Relationships

Why Your Kill Count Shouldn't Matter

by Amanda Redwood
Stocksy

Do you care how many people your partner has slept with? In a world of growing sexual promiscuity, the days where girls could count the number of their sexual partners on one hand is long gone. Sure there may be unicorns out there, but for the majority of women, this isn’t the case -- sorry to disappoint you men.

The idea that there is an acceptable amount of people a woman can sleep with in her life needs to become a notion of the past. Want to know what the “acceptable” number actually is? It’s whatever amount of people a person feels comfortable sleeping with. NEWSFLASH: it is a personal choice.

“Do not judge or you too will be judged. For in the same way you judge others, you will be judged, and with the measure you use, it will be measured to you.”

Why do people lie about their number? Is it for the fear of being judged? Well, f*cking duh. But who are we to pass such harsh judgment onto others? The only person who should even give a sh*t about the number of people you’ve slept with is the person you are dating. No one wants to hear that the person they have been dating has banged 25+ people in their lifetime, but hey, sh*t happens.

Why even ask the question in the first place? Almost all people, regardless of gender, are going to lie. Men exaggerate it while women downplay it. Like "American Pie" taught us, when a girl tells you her number, multiply it by three and when a guy tells you his number, divide it by three. I hope this isn’t true for everyone because I’d be f*cked, and not in a good way.

Apparently the worst ways to answer your partner's question of how many people you’ve effed in your lifetime is to respond with: “what did I tell you last time?” or to laugh and say, “more than you.” Why do people have to lie about this? Shouldn’t your partner love you unconditionally? Who cares if you banged 5 people or 50? Your personality and quirks still remain the same.

Sure this may seem “slutty,” but what does that even mean? You got too drunk one night, got horny and f*cked the sexiest person you could get your hands on. CONGRATULATIONS! How does placing a person’s values on their sexual encounter as motive for their self-worth in society make any sense whatsoever?

“Do not be afraid of exploring your sexuality, fantasies and desires. Embrace them. Love them. Make them yours. They are a part of who you are.”

The double standard is alive and well, but it needs to be eradicated. It’s bullsh*t that a man can receive praise for banging out any girl he can get his hands on, but if a girl does the same, she is labeled a slut. Too often have girls been ridiculed by their partners when they finally do admit their true sexual conquests. You guys asked for the answer didn’t you?

Let’s be honest for a second: do you really even want to know the answer to that question? Of course you don’t. You’re in for a harsh reality check if the girl you think has only slept with a handful of people suddenly reveals she’s f*cked enough people to fill a football roster, you’re immediately going to regret your question. The 'don’t ask, don’t tell' approach is the way to go. There are many things that are better left unsaid and this is one of them.

“If you obey all the rules, you miss all the fun.”

Why should a person’s sexual past carry such a stigma that they become reluctant to reveal that number to anyone who asks? Your number reflects your past…what happened to living in the moment? The past is behind you and if you reflect on it, it’s only going to haunt you. There is no reason to dwell on past lovers if they bear no relevance to your present situation.

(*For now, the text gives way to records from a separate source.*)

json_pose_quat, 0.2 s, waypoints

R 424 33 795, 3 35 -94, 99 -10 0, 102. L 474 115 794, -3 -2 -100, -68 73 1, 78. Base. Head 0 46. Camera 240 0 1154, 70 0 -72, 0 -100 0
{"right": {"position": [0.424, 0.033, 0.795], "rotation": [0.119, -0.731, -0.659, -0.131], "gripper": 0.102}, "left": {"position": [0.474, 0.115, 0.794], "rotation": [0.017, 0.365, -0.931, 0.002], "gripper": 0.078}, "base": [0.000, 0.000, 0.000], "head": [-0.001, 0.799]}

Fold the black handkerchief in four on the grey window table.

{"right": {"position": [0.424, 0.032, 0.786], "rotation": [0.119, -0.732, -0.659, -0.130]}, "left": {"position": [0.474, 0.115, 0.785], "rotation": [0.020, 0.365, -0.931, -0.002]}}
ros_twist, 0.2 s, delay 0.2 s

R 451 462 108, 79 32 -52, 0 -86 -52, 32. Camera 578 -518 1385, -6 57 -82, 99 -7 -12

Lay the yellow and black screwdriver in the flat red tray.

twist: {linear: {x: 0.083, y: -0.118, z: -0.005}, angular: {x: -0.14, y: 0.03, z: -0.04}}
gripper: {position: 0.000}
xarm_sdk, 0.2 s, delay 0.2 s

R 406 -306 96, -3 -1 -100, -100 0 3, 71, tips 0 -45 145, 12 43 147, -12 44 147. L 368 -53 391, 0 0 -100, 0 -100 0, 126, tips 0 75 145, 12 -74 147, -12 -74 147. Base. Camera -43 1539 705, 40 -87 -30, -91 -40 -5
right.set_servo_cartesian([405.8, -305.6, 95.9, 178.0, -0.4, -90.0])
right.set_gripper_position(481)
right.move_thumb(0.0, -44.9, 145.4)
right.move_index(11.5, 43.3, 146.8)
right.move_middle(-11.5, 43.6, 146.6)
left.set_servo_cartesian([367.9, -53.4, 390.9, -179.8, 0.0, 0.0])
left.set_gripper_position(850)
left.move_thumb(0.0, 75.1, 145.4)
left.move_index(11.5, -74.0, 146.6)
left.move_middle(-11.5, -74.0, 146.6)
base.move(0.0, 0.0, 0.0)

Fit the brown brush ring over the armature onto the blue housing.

Everyone has a past and there is a reason it has not transcended into your future. Let your past be your past, people! Don’t drag that sh*t into your current relationship that only creates unnecessary problems.

Anyone can have meaningless sex, so wouldn’t it be better to ask how many committed long-term relationships a person has had? If someone has never attempted to commit, shouldn’t that be more of a concern? A straight up number of sexual partners reveals nothing about how any of those relationships went or came about or why they happened. If you love someone and finding out their number changes something for you, then you shouldn’t be with them in the first place.

“The only way to get rid of a temptation is to yield to it.” -Oscar Wilde

Why do you girls feel bad about being promiscuous? If a guy has had a large number of partners, it's beyond hypocritical to judge a women for doing the exact same thing.

If it was what you wanted at the time, why regret it? As long as each person is ready to be in a committed relationship and doesn’t have a venereal disease, then why would the number even matter anyway? The why behind the number matters much more than the number itself. I think you should work on being comfortable with your own past, and then you'll realize that any guy who cares that much isn't suited to you anyway.